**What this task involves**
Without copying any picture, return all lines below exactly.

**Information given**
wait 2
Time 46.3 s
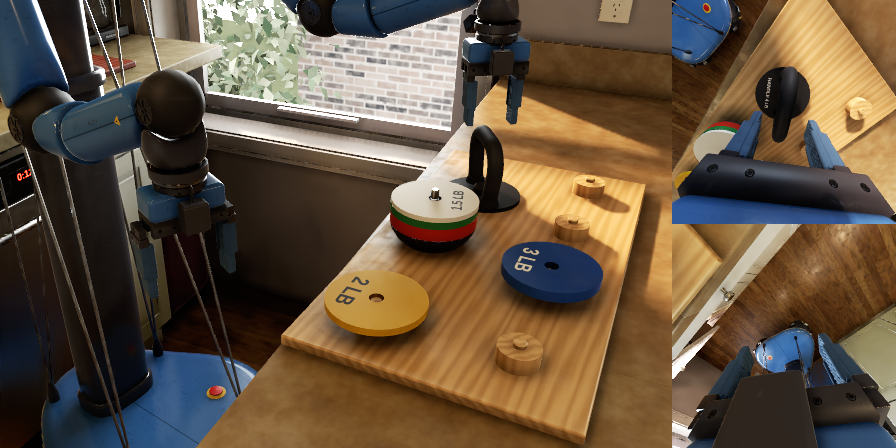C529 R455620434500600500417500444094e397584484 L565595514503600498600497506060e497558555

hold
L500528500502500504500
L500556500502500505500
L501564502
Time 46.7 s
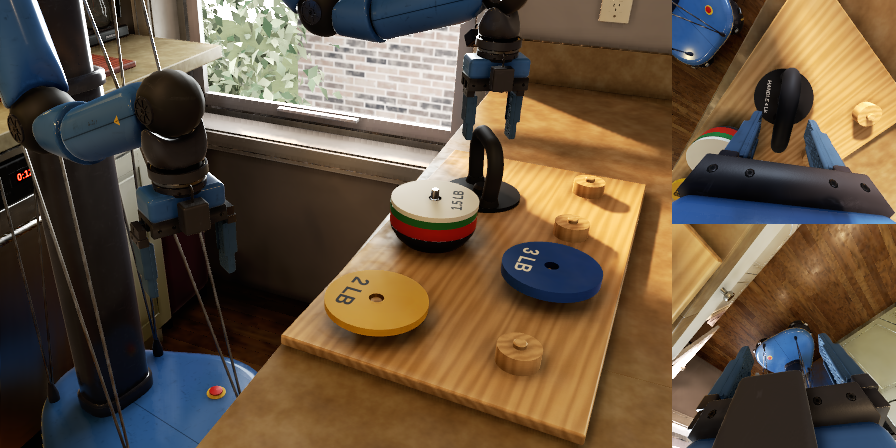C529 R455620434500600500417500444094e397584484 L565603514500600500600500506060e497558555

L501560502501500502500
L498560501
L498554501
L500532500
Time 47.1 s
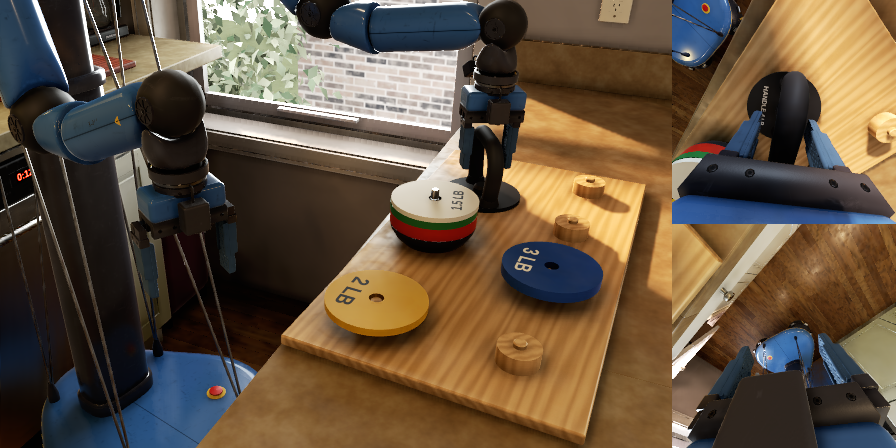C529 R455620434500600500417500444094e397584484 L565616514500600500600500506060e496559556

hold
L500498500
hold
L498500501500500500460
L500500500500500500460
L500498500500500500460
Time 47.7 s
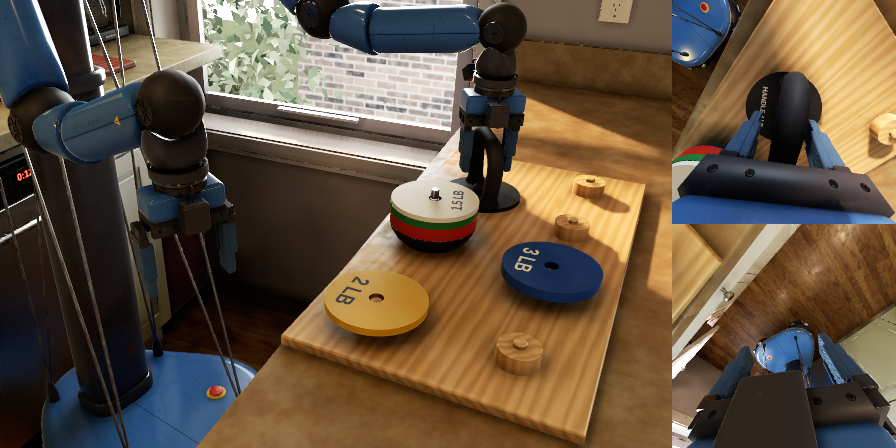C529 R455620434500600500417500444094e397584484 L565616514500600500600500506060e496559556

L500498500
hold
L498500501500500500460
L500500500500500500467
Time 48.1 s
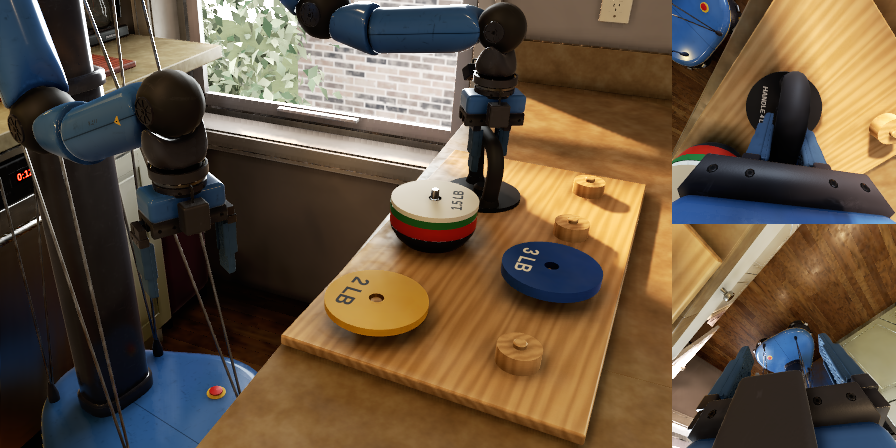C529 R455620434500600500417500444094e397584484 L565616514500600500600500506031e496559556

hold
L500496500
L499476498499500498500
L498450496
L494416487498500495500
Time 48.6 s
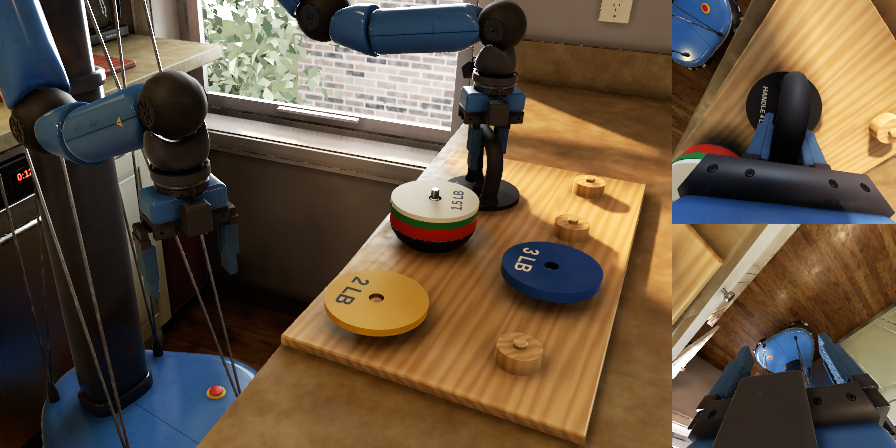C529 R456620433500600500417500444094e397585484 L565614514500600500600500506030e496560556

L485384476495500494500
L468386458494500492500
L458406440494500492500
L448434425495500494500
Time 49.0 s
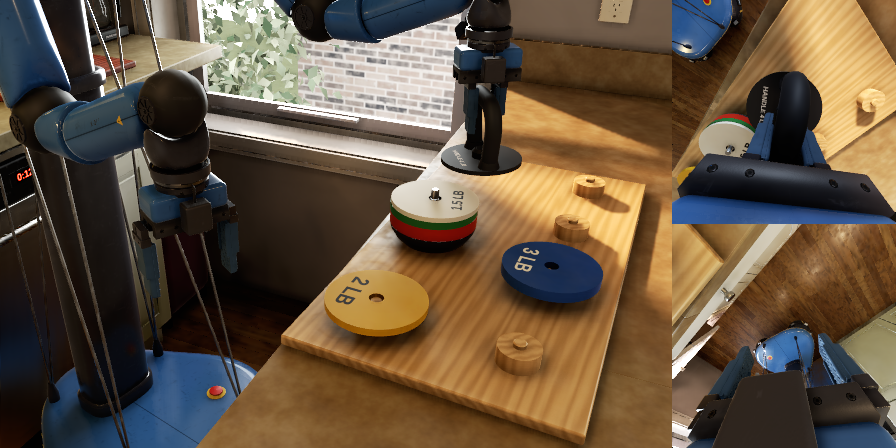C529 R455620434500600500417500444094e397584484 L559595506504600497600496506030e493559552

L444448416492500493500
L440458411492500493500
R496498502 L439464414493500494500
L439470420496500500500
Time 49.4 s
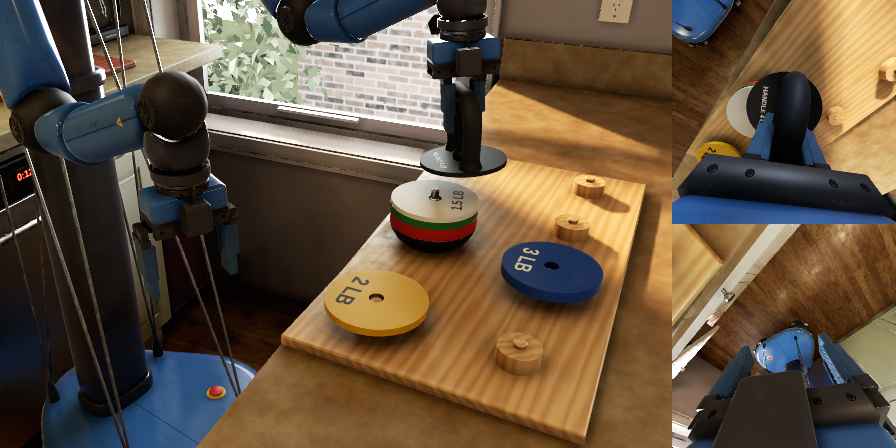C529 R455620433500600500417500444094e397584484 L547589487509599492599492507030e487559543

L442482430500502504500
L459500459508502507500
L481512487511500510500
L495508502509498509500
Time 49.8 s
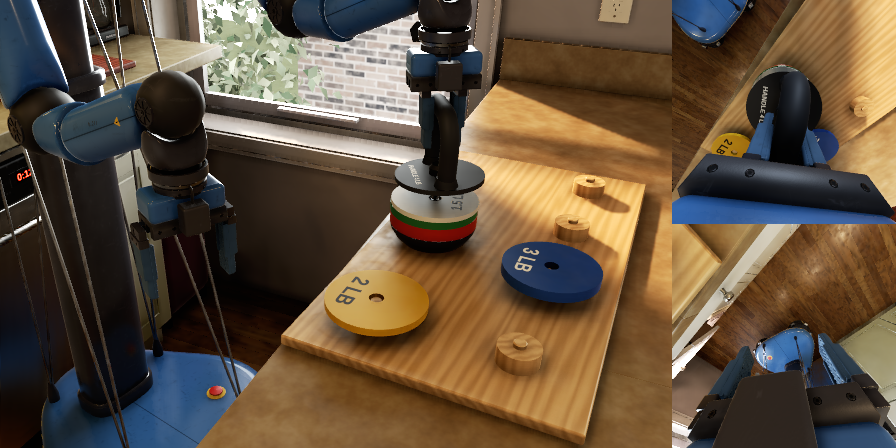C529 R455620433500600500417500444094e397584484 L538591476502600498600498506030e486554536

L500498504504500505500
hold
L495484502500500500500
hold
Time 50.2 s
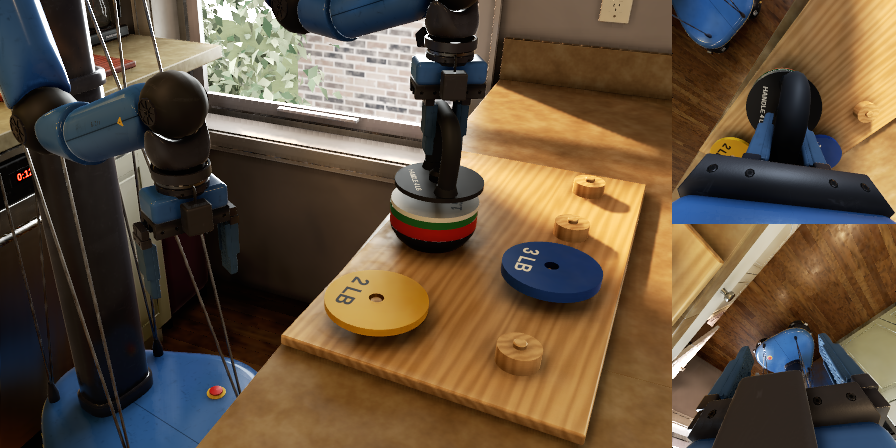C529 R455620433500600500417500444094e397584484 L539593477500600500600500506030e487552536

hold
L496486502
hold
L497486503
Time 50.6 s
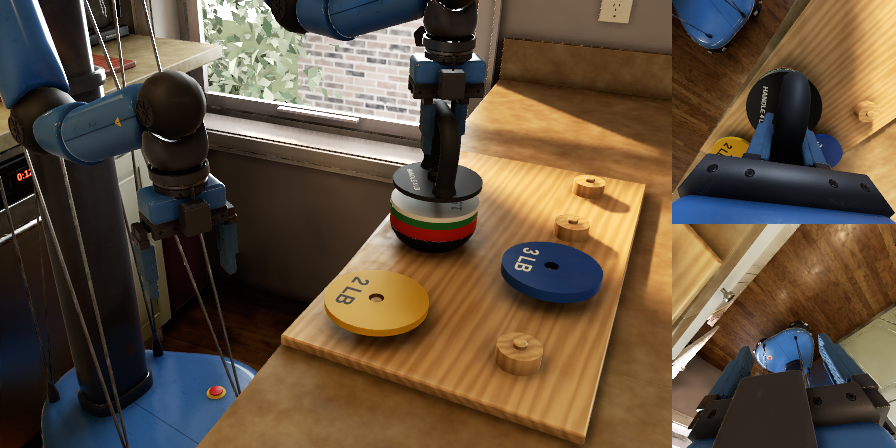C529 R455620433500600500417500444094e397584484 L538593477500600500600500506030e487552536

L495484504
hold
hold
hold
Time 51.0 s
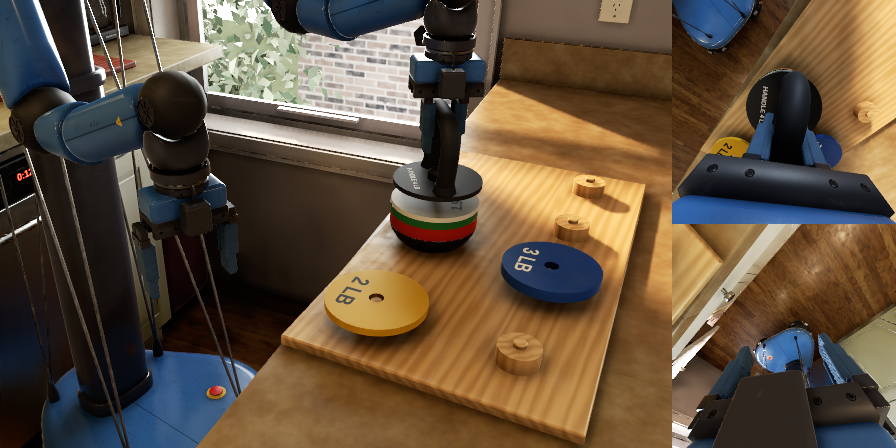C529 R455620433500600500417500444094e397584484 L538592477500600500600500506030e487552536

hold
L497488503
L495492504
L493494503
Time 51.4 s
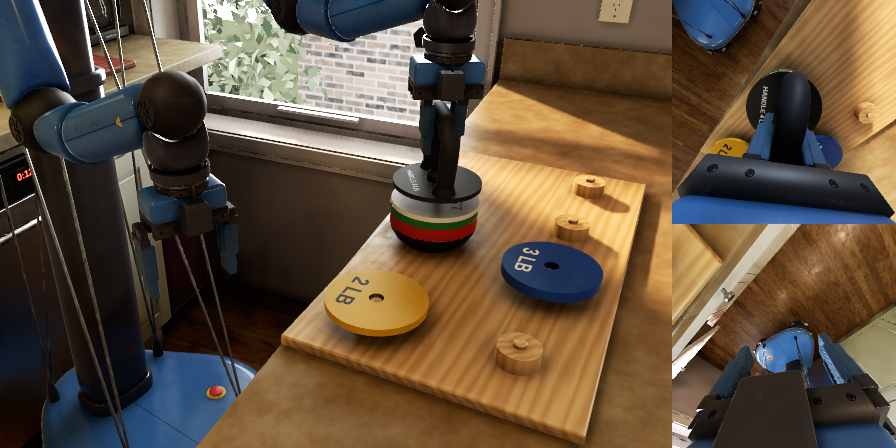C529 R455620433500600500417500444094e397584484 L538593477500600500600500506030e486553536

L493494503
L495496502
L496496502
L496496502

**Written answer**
wait 2
Time 46.3 s
C529 R455620434500600500417500444094e397584484 L565595514503600498600497506060e497558555

hold
L500528500502500504500
L500556500502500505500
L501564502
Time 46.7 s
C529 R455620434500600500417500444094e397584484 L565603514500600500600500506060e497558555

L501560502501500502500
L498560501
L498554501
L500532500
Time 47.1 s
C529 R455620434500600500417500444094e397584484 L565616514500600500600500506060e496559556

hold
L500498500
hold
L498500501500500500460
L500500500500500500460
L500498500500500500460
Time 47.7 s
C529 R455620434500600500417500444094e397584484 L565616514500600500600500506060e496559556

L500498500
hold
L498500501500500500460
L500500500500500500467
Time 48.1 s
C529 R455620434500600500417500444094e397584484 L565616514500600500600500506031e496559556

hold
L500496500
L499476498499500498500
L498450496
L494416487498500495500
Time 48.6 s
C529 R456620433500600500417500444094e397585484 L565614514500600500600500506030e496560556

L485384476495500494500
L468386458494500492500
L458406440494500492500
L448434425495500494500
Time 49.0 s
C529 R455620434500600500417500444094e397584484 L559595506504600497600496506030e493559552

L444448416492500493500
L440458411492500493500
R496498502 L439464414493500494500
L439470420496500500500
Time 49.4 s
C529 R455620433500600500417500444094e397584484 L547589487509599492599492507030e487559543

L442482430500502504500
L459500459508502507500
L481512487511500510500
L495508502509498509500
Time 49.8 s
C529 R455620433500600500417500444094e397584484 L538591476502600498600498506030e486554536

L500498504504500505500
hold
L495484502500500500500
hold
Time 50.2 s
C529 R455620433500600500417500444094e397584484 L539593477500600500600500506030e487552536

hold
L496486502
hold
L497486503
Time 50.6 s
C529 R455620433500600500417500444094e397584484 L538593477500600500600500506030e487552536

L495484504
hold
hold
hold
Time 51.0 s
C529 R455620433500600500417500444094e397584484 L538592477500600500600500506030e487552536

hold
L497488503
L495492504
L493494503
Time 51.4 s
C529 R455620433500600500417500444094e397584484 L538593477500600500600500506030e486553536

L493494503
L495496502
L496496502
L496496502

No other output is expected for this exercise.